遂に弾が切れ、恐怖におののきながら、逃げようとする男二人の首に手刀を食らわせ、その場に倒す。
あっけなく倒された二人を見て、恐怖に顔を引きつらせつつも、まだリーダーの男は希望を失っていなかった。
青いドレスの女性の手首を掴んで、自分の所へ引き寄せると、勝ち誇ったように馬鹿笑いしながら。
「おい、おい!さあ、止まれ!いいか、動くとこの女を撃つぞ!」
イグナの足がピタッと止まる。
「そうだ、そのまま手を上げろ。」
イグナはゆっくりと手を上げる、その手から、掴み取っていた銃弾が零れ落ちる。
それは地面へとゆっくり落ちていく、イグナは足を後ろに引いた。
そして、軽く、その銃弾を蹴り上げた。
一直線に、銃弾は、男の覆面で隠されていない右目へ吸い込まれるように猛スピードで進んでいった。鮮血が舞う。
「うおおおおお!痛てえええ!痛てええええええええ!」
男はたまらず銃から、女性から手を離し、血がどくどくと流れ出る眼を押さえながら苦痛にうめいた。

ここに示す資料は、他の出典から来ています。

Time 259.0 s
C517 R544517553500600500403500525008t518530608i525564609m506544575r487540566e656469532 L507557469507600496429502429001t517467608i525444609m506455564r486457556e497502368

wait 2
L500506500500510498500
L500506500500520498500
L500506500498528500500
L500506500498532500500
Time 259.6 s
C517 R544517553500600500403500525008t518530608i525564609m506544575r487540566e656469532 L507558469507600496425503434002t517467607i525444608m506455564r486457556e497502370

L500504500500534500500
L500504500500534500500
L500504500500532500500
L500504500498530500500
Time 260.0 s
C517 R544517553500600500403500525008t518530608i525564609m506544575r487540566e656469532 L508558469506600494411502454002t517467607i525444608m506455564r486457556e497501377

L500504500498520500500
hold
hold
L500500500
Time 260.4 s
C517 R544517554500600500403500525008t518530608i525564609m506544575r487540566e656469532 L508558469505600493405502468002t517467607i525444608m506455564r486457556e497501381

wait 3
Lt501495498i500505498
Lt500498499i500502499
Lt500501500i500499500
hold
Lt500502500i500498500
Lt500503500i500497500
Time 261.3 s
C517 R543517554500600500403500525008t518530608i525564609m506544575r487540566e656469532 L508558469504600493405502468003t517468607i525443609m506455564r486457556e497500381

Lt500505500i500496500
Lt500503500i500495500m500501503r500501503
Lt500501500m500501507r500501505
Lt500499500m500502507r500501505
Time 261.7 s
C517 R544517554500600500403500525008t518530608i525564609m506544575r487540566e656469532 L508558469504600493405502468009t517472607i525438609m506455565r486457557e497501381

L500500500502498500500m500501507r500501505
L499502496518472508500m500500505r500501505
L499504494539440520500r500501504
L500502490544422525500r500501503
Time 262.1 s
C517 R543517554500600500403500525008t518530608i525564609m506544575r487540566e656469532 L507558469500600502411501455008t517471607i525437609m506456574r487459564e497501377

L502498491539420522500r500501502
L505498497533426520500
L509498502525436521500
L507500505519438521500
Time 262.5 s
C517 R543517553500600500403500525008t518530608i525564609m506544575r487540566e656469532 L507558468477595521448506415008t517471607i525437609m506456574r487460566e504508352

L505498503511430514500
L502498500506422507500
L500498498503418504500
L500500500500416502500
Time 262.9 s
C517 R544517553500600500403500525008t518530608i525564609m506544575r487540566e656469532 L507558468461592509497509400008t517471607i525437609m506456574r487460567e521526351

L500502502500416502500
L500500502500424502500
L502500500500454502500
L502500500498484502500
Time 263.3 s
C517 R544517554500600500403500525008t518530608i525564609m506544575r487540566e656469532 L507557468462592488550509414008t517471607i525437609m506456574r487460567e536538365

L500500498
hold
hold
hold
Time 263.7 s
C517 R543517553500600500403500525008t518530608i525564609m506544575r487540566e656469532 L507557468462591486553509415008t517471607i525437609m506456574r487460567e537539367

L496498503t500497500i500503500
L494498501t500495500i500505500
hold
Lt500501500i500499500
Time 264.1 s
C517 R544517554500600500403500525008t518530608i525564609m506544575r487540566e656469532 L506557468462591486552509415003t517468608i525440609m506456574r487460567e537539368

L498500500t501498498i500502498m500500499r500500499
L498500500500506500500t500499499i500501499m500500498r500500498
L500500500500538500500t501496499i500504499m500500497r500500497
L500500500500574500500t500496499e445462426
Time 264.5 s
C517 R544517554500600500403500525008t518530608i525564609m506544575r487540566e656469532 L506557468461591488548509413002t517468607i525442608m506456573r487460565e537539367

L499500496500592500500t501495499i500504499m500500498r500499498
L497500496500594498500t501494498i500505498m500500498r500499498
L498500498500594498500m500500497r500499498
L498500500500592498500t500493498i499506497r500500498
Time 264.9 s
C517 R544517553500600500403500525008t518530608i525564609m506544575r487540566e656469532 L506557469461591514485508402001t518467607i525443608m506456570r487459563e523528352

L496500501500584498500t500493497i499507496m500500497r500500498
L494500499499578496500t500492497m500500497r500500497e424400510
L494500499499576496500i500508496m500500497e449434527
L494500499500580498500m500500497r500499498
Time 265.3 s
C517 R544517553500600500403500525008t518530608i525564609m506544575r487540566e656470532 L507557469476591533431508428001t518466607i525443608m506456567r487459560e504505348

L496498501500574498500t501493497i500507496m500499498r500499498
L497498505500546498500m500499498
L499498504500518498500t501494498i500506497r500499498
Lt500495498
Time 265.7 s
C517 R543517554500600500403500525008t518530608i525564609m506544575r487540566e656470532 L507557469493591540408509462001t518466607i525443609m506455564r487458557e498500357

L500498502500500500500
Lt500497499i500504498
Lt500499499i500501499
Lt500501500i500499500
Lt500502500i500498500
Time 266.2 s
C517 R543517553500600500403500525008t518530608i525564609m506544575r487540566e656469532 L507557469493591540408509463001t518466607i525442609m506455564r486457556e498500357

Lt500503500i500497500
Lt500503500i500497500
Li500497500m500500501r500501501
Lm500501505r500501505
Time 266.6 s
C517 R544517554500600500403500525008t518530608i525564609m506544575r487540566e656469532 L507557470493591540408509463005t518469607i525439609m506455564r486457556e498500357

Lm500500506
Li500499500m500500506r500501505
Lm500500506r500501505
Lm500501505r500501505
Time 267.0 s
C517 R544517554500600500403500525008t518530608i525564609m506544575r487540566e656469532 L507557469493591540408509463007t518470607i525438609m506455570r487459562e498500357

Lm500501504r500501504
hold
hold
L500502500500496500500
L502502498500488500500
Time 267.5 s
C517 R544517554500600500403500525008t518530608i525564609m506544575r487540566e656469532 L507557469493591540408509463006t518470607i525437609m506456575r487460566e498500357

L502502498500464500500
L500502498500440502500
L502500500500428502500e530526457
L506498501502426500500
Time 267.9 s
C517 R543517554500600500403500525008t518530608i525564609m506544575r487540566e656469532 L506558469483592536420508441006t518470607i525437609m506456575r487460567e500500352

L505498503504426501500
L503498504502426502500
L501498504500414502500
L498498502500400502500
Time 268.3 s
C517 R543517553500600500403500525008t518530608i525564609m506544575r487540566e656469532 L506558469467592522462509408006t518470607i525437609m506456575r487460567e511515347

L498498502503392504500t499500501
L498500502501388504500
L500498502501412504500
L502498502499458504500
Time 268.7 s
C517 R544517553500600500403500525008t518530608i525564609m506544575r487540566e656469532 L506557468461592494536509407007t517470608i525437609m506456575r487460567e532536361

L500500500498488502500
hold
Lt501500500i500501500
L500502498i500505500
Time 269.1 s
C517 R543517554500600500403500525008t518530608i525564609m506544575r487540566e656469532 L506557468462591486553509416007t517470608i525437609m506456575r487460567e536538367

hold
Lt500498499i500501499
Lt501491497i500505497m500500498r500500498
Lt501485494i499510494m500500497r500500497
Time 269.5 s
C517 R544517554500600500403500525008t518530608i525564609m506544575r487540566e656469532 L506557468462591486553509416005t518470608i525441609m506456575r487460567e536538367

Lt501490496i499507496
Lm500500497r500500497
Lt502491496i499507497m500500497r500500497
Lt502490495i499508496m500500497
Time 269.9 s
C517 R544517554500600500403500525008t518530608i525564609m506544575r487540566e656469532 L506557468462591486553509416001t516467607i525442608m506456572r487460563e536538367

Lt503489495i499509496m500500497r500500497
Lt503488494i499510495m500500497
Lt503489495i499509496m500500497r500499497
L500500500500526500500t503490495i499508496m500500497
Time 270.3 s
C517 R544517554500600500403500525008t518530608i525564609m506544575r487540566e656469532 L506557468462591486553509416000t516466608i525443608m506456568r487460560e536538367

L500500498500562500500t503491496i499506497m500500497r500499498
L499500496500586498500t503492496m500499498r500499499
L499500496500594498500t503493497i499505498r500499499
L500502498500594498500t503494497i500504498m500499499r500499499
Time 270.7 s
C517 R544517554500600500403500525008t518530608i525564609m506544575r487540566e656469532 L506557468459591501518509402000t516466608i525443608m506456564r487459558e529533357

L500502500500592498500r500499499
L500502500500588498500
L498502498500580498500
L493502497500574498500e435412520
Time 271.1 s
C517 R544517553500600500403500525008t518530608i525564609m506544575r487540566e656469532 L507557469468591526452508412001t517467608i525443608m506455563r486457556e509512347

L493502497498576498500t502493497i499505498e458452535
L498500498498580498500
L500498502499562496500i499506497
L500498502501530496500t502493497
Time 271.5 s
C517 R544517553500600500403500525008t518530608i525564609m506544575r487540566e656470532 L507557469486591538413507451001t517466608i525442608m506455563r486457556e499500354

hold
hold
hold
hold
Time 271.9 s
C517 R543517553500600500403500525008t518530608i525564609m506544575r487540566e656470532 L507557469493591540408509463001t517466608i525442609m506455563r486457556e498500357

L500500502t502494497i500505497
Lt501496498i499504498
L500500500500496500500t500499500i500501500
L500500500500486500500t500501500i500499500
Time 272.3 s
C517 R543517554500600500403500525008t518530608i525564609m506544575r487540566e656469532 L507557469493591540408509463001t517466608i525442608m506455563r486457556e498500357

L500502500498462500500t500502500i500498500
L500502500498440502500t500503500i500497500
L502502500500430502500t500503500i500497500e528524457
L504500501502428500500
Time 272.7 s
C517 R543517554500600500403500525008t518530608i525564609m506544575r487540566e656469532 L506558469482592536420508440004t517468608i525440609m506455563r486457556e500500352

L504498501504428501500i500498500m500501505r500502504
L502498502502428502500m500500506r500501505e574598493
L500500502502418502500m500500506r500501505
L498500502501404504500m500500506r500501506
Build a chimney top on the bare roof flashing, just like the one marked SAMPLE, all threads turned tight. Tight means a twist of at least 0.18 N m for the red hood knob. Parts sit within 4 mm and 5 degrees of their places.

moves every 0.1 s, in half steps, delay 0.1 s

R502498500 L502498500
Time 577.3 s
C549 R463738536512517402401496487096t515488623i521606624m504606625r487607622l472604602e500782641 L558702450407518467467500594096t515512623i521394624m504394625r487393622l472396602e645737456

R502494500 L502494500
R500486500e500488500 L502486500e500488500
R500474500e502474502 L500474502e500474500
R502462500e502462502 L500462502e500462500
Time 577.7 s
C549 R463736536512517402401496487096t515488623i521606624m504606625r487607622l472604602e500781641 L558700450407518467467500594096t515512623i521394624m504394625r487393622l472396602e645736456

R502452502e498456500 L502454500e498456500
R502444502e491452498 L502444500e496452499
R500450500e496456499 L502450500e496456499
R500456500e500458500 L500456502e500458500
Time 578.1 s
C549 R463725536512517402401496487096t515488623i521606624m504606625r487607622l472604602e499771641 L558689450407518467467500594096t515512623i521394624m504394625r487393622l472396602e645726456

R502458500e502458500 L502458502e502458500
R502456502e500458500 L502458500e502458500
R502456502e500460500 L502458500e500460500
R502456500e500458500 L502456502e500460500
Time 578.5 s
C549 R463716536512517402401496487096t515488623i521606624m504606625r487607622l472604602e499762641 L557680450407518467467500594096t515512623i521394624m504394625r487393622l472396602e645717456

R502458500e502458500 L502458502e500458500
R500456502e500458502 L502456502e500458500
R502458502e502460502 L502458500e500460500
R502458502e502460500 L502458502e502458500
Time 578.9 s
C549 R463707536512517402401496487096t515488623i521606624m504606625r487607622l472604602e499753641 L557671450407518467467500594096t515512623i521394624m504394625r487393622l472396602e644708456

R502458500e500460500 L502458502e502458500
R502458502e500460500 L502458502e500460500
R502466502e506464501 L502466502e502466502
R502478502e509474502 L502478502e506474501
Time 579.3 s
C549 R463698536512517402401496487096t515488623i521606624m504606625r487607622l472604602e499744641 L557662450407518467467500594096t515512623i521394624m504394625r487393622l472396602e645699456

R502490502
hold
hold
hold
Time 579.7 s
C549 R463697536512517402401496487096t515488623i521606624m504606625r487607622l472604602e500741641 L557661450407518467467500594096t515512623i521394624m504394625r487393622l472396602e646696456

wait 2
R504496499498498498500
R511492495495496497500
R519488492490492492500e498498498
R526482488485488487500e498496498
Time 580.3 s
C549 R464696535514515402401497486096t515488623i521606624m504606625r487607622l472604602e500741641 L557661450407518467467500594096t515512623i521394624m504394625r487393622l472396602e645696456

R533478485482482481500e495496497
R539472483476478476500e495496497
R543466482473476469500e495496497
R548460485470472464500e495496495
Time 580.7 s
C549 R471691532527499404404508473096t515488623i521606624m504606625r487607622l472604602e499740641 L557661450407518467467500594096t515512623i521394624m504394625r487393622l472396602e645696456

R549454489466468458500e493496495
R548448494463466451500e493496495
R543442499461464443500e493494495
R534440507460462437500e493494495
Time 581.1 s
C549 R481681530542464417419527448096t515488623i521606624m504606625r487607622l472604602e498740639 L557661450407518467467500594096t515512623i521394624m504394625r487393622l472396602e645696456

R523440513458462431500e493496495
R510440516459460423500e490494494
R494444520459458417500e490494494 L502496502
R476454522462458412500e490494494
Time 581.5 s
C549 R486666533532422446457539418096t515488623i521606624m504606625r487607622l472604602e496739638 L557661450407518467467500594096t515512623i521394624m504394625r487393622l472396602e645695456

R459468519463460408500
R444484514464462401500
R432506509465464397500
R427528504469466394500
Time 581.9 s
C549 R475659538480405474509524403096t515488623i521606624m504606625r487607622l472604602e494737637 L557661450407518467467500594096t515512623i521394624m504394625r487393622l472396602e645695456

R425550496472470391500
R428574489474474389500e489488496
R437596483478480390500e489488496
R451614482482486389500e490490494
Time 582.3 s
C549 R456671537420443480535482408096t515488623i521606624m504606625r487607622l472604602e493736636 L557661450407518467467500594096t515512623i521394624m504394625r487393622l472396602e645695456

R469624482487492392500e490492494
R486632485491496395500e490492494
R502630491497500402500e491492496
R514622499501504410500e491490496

イグナは、ごろごろと床をころがる男の意識を刈り取るべく、押さえつけ、腹に一撃を喰らわせる。
グハッとうめき声を上げ、男は悶絶する。
「大丈夫か、あんた。って二回目だな。」
男が銃弾を喰らう過程で、女性を突き飛ばしていたのだ。
床に倒れたままだった女性に手を差し伸べるイグナ。
そんな中、四方八方から、歓声が上がった。
イグナを褒め称える声だ。
「ありがとうございます!ありがとうございます!」
子連れの母親が泣きながら、イグナに感謝を述べる。
「兄ちゃん、どこで習ったんだ?あんな技、すげえぜ。」
人質にとられていた男性の一人が感嘆の声を出す。
イグナは戸惑っていた。いままでこの力を使って、人助けをしても周りを遠ざけるだけだったのに。
今は違う、誰もがイグナを賞賛し誰もがイグナを敬遠してなどいなかった。
青いドレスの女性が立って、言った。
「自分が賞賛されているのが意外ですか?」
「あ、ああ。」
女性の青い眼は不思議な光を宿し、イグナの心を見透かす。
「精一杯がんばった人間を、ただ人と違うだけで、その努力を認めないような人はそうそういませんよ。 あなたも、認められるときが来たんです。」
人だかりがイグナを囲む中、女性の声ははっきりと聞こえてきた。
「なあ、あんたの名前は?」
しばらく考えて、遂にひねり出した言葉がこれかよ、とイグナは自分で自分をけなしたが、女性はフフフと笑うと、答えた。
「ソフィアです、ソフィア=オルズワルド。今日は助けていただき有難うございました。」
それから、イグナとソフィアは頻繁に会い、親交を深めていく。
だが、ある日イグナとソフィアの仲をさく出来事が起こる、いや、イグナが一方的にその絆を断ち切ることになる。が、これは、また別のお話。